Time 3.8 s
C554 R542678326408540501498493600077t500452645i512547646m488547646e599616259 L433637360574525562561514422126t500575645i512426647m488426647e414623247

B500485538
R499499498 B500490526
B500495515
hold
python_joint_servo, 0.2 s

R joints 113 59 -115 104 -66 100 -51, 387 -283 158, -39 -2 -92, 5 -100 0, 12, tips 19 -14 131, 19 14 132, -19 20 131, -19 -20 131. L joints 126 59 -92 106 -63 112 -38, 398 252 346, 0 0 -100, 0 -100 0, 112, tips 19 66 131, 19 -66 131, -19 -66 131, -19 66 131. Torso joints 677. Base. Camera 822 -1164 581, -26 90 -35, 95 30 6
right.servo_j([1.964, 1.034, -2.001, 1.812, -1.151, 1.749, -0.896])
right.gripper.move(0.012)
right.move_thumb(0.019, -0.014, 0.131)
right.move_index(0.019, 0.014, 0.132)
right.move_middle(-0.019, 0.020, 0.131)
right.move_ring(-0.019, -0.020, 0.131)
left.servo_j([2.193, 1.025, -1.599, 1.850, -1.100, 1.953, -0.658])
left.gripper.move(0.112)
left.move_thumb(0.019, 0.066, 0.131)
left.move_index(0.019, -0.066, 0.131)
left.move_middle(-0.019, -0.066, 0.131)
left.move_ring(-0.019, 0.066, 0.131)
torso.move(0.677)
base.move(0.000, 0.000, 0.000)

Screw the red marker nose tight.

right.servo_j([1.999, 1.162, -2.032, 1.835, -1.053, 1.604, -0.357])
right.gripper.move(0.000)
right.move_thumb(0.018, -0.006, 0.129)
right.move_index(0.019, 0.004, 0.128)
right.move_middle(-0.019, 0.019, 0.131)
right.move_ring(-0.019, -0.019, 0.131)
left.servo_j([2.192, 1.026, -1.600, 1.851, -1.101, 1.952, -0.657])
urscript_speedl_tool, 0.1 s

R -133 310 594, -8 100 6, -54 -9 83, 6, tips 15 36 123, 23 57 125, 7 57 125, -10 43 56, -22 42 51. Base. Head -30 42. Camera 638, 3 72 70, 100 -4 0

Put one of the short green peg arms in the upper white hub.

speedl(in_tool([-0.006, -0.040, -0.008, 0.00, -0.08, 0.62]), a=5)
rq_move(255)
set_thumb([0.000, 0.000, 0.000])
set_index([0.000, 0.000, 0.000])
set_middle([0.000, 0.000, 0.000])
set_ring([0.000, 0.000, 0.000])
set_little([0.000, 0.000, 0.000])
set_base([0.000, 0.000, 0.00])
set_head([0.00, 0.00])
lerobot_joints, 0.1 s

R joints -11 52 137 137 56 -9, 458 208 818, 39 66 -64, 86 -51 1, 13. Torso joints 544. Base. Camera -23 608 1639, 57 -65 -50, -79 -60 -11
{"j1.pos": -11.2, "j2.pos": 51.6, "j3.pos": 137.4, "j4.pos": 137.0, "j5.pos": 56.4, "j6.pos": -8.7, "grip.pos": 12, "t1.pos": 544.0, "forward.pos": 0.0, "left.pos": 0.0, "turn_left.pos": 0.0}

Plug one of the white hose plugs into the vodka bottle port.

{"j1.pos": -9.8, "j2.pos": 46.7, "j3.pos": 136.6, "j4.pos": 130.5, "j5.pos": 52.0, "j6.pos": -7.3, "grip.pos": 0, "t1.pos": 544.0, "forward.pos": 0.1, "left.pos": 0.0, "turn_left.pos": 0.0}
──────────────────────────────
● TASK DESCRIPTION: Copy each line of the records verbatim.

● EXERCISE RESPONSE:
Time 3.8 s
C554 R542678326408540501498493600077t500452645i512547646m488547646e599616259 L433637360574525562561514422126t500575645i512426647m488426647e414623247

B500485538
R499499498 B500490526
B500495515
hold
python_joint_servo, 0.2 s

R joints 113 59 -115 104 -66 100 -51, 387 -283 158, -39 -2 -92, 5 -100 0, 12, tips 19 -14 131, 19 14 132, -19 20 131, -19 -20 131. L joints 126 59 -92 106 -63 112 -38, 398 252 346, 0 0 -100, 0 -100 0, 112, tips 19 66 131, 19 -66 131, -19 -66 131, -19 66 131. Torso joints 677. Base. Camera 822 -1164 581, -26 90 -35, 95 30 6
right.servo_j([1.964, 1.034, -2.001, 1.812, -1.151, 1.749, -0.896])
right.gripper.move(0.012)
right.move_thumb(0.019, -0.014, 0.131)
right.move_index(0.019, 0.014, 0.132)
right.move_middle(-0.019, 0.020, 0.131)
right.move_ring(-0.019, -0.020, 0.131)
left.servo_j([2.193, 1.025, -1.599, 1.850, -1.100, 1.953, -0.658])
left.gripper.move(0.112)
left.move_thumb(0.019, 0.066, 0.131)
left.move_index(0.019, -0.066, 0.131)
left.move_middle(-0.019, -0.066, 0.131)
left.move_ring(-0.019, 0.066, 0.131)
torso.move(0.677)
base.move(0.000, 0.000, 0.000)

Screw the red marker nose tight.

right.servo_j([1.999, 1.162, -2.032, 1.835, -1.053, 1.604, -0.357])
right.gripper.move(0.000)
right.move_thumb(0.018, -0.006, 0.129)
right.move_index(0.019, 0.004, 0.128)
right.move_middle(-0.019, 0.019, 0.131)
right.move_ring(-0.019, -0.019, 0.131)
left.servo_j([2.192, 1.026, -1.600, 1.851, -1.101, 1.952, -0.657])
urscript_speedl_tool, 0.1 s

R -133 310 594, -8 100 6, -54 -9 83, 6, tips 15 36 123, 23 57 125, 7 57 125, -10 43 56, -22 42 51. Base. Head -30 42. Camera 638, 3 72 70, 100 -4 0

Put one of the short green peg arms in the upper white hub.

speedl(in_tool([-0.006, -0.040, -0.008, 0.00, -0.08, 0.62]), a=5)
rq_move(255)
set_thumb([0.000, 0.000, 0.000])
set_index([0.000, 0.000, 0.000])
set_middle([0.000, 0.000, 0.000])
set_ring([0.000, 0.000, 0.000])
set_little([0.000, 0.000, 0.000])
set_base([0.000, 0.000, 0.00])
set_head([0.00, 0.00])
lerobot_joints, 0.1 s

R joints -11 52 137 137 56 -9, 458 208 818, 39 66 -64, 86 -51 1, 13. Torso joints 544. Base. Camera -23 608 1639, 57 -65 -50, -79 -60 -11
{"j1.pos": -11.2, "j2.pos": 51.6, "j3.pos": 137.4, "j4.pos": 137.0, "j5.pos": 56.4, "j6.pos": -8.7, "grip.pos": 12, "t1.pos": 544.0, "forward.pos": 0.0, "left.pos": 0.0, "turn_left.pos": 0.0}

Plug one of the white hose plugs into the vodka bottle port.

{"j1.pos": -9.8, "j2.pos": 46.7, "j3.pos": 136.6, "j4.pos": 130.5, "j5.pos": 52.0, "j6.pos": -7.3, "grip.pos": 0, "t1.pos": 544.0, "forward.pos": 0.1, "left.pos": 0.0, "turn_left.pos": 0.0}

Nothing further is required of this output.